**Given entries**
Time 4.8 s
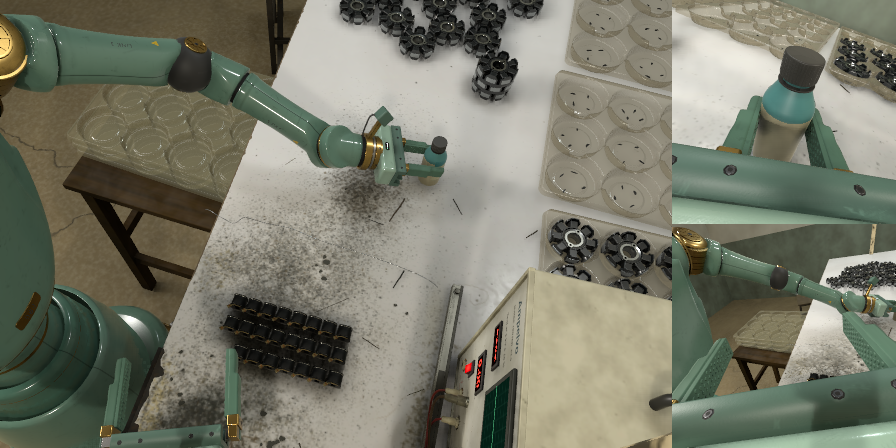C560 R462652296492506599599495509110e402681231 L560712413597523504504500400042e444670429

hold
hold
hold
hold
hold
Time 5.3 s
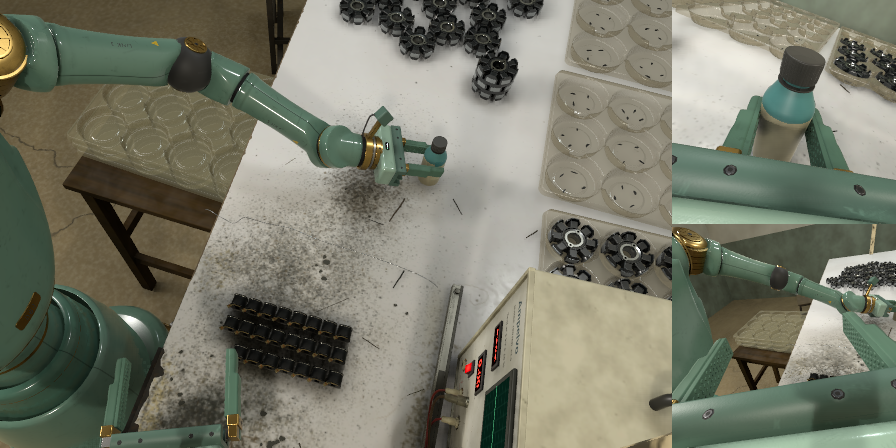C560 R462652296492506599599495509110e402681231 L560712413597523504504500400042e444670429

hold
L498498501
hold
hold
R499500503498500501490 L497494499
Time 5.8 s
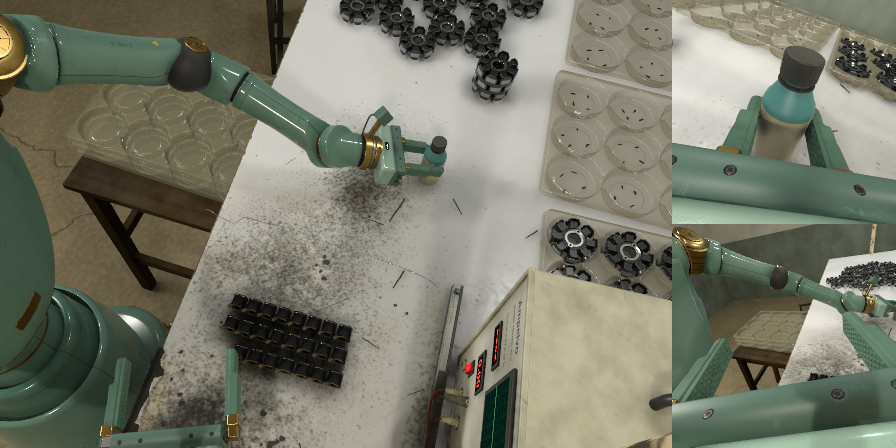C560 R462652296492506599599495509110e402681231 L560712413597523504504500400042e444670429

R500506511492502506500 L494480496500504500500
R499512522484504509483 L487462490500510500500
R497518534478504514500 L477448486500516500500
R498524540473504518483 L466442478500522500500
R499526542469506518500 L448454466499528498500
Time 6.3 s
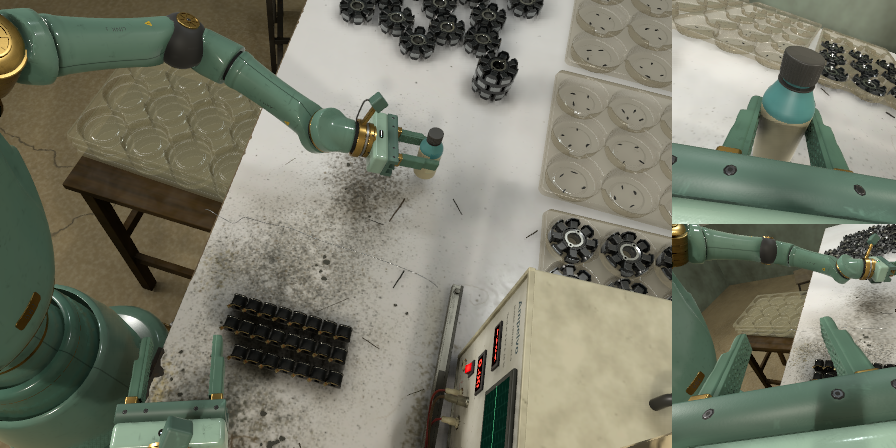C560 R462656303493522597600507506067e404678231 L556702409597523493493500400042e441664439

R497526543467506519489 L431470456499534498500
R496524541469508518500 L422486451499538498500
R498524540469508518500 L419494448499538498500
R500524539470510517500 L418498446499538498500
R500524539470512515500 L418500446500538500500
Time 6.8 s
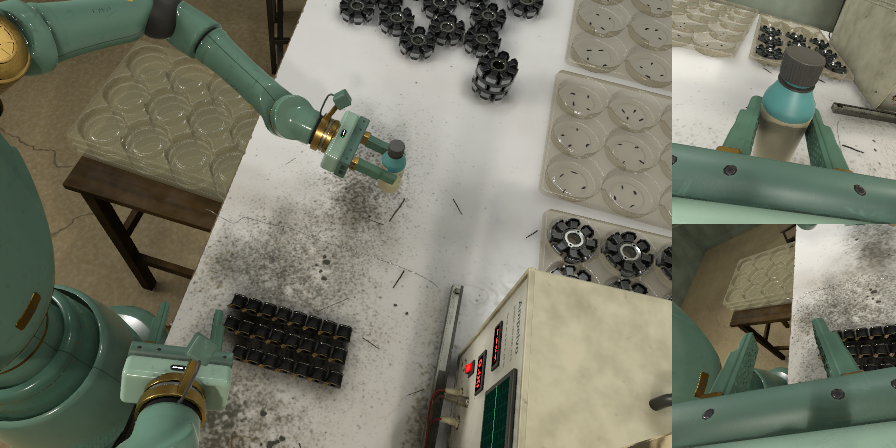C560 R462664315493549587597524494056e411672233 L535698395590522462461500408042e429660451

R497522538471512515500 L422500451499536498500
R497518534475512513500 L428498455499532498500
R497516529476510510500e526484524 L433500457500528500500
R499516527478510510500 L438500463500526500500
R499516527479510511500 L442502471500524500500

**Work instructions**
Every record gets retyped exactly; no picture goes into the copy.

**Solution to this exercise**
Time 4.8 s
C560 R462652296492506599599495509110e402681231 L560712413597523504504500400042e444670429

hold
hold
hold
hold
hold
Time 5.3 s
C560 R462652296492506599599495509110e402681231 L560712413597523504504500400042e444670429

hold
L498498501
hold
hold
R499500503498500501490 L497494499
Time 5.8 s
C560 R462652296492506599599495509110e402681231 L560712413597523504504500400042e444670429

R500506511492502506500 L494480496500504500500
R499512522484504509483 L487462490500510500500
R497518534478504514500 L477448486500516500500
R498524540473504518483 L466442478500522500500
R499526542469506518500 L448454466499528498500
Time 6.3 s
C560 R462656303493522597600507506067e404678231 L556702409597523493493500400042e441664439

R497526543467506519489 L431470456499534498500
R496524541469508518500 L422486451499538498500
R498524540469508518500 L419494448499538498500
R500524539470510517500 L418498446499538498500
R500524539470512515500 L418500446500538500500
Time 6.8 s
C560 R462664315493549587597524494056e411672233 L535698395590522462461500408042e429660451

R497522538471512515500 L422500451499536498500
R497518534475512513500 L428498455499532498500
R497516529476510510500e526484524 L433500457500528500500
R499516527478510510500 L438500463500526500500
R499516527479510511500 L442502471500524500500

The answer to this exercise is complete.